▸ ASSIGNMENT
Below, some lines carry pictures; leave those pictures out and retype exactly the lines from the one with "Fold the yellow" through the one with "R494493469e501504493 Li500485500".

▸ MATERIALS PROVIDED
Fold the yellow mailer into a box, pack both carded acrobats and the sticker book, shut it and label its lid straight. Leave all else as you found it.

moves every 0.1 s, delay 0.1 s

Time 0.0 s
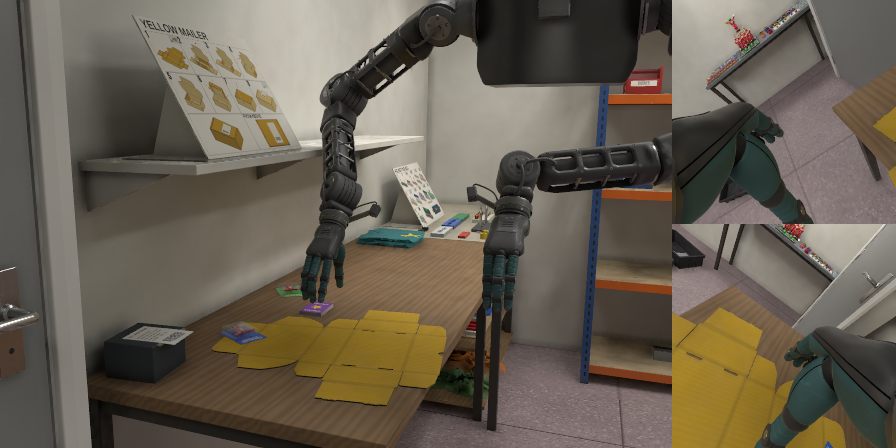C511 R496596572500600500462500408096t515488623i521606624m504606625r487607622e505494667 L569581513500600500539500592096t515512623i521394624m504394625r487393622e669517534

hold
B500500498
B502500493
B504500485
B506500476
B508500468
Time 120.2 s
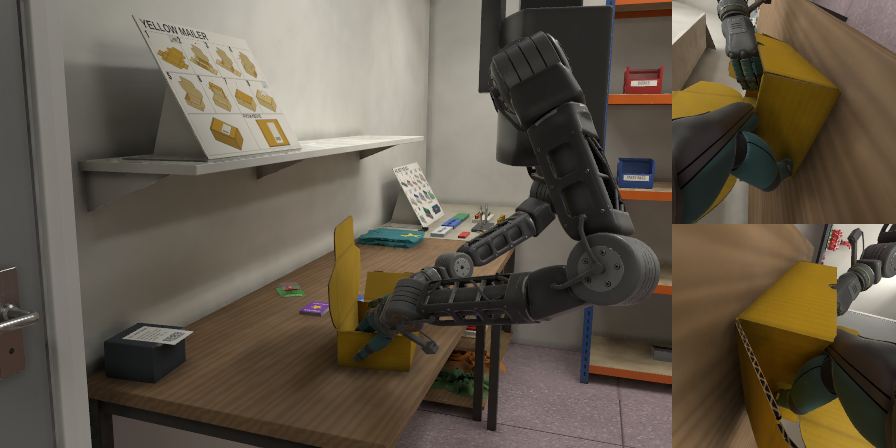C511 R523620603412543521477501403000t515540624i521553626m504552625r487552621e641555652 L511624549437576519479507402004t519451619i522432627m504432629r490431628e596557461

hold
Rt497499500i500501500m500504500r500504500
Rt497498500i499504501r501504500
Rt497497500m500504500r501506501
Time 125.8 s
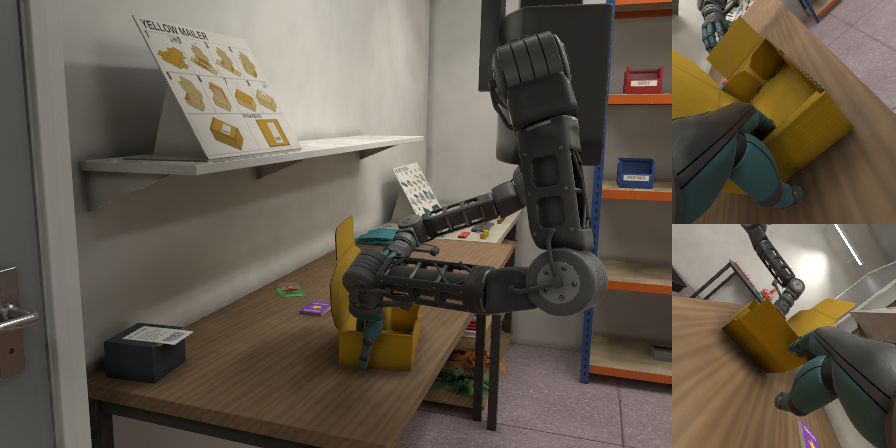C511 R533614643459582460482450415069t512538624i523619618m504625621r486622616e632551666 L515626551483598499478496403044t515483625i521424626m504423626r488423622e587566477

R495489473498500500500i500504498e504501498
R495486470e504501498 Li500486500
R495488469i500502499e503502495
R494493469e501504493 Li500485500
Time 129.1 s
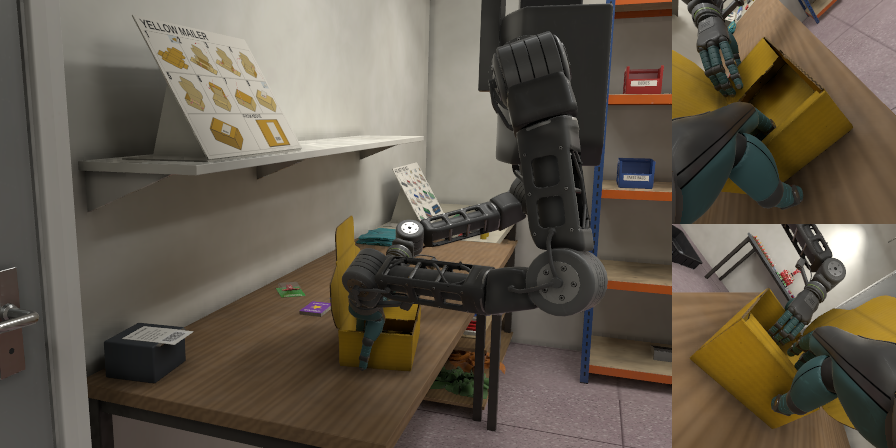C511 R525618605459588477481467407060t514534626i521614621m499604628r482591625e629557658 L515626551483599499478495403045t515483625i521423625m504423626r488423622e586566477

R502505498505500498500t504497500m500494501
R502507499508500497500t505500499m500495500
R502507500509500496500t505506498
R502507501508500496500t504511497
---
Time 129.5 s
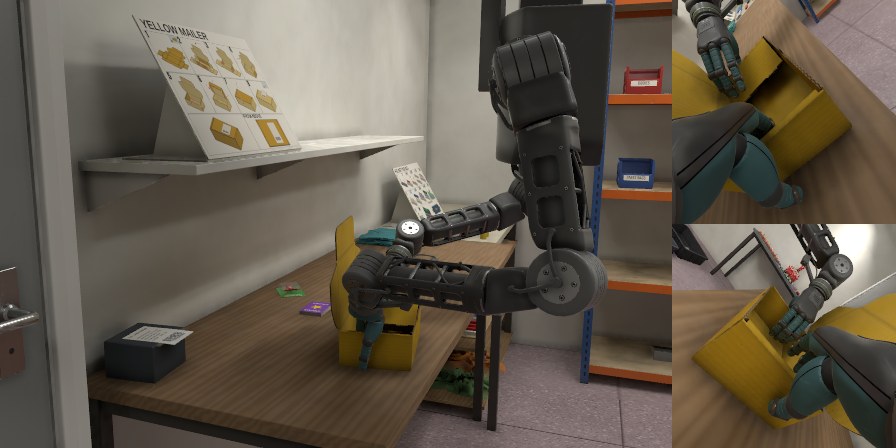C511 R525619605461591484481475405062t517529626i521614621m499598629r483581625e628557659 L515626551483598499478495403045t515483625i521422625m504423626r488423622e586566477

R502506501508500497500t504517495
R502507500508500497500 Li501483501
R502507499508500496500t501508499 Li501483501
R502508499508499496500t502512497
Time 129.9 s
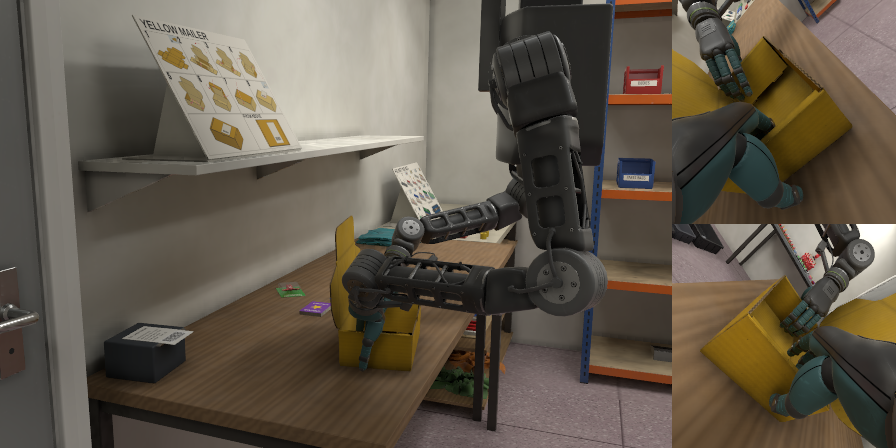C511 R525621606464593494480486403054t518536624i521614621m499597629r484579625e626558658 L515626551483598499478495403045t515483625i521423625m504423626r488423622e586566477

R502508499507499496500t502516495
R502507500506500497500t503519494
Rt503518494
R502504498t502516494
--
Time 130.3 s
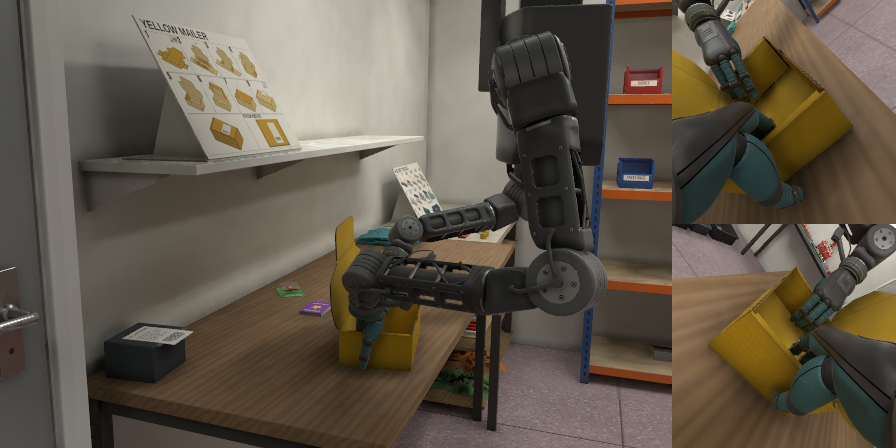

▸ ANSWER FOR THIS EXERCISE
Fold the yellow mailer into a box, pack both carded acrobats and the sticker book, shut it and label its lid straight. Leave all else as you found it.

moves every 0.1 s, delay 0.1 s

Time 0.0 s
C511 R496596572500600500462500408096t515488623i521606624m504606625r487607622e505494667 L569581513500600500539500592096t515512623i521394624m504394625r487393622e669517534

hold
B500500498
B502500493
B504500485
B506500476
B508500468
Time 120.2 s
C511 R523620603412543521477501403000t515540624i521553626m504552625r487552621e641555652 L511624549437576519479507402004t519451619i522432627m504432629r490431628e596557461

hold
Rt497499500i500501500m500504500r500504500
Rt497498500i499504501r501504500
Rt497497500m500504500r501506501
Time 125.8 s
C511 R533614643459582460482450415069t512538624i523619618m504625621r486622616e632551666 L515626551483598499478496403044t515483625i521424626m504423626r488423622e587566477

R495489473498500500500i500504498e504501498
R495486470e504501498 Li500486500
R495488469i500502499e503502495
R494493469e501504493 Li500485500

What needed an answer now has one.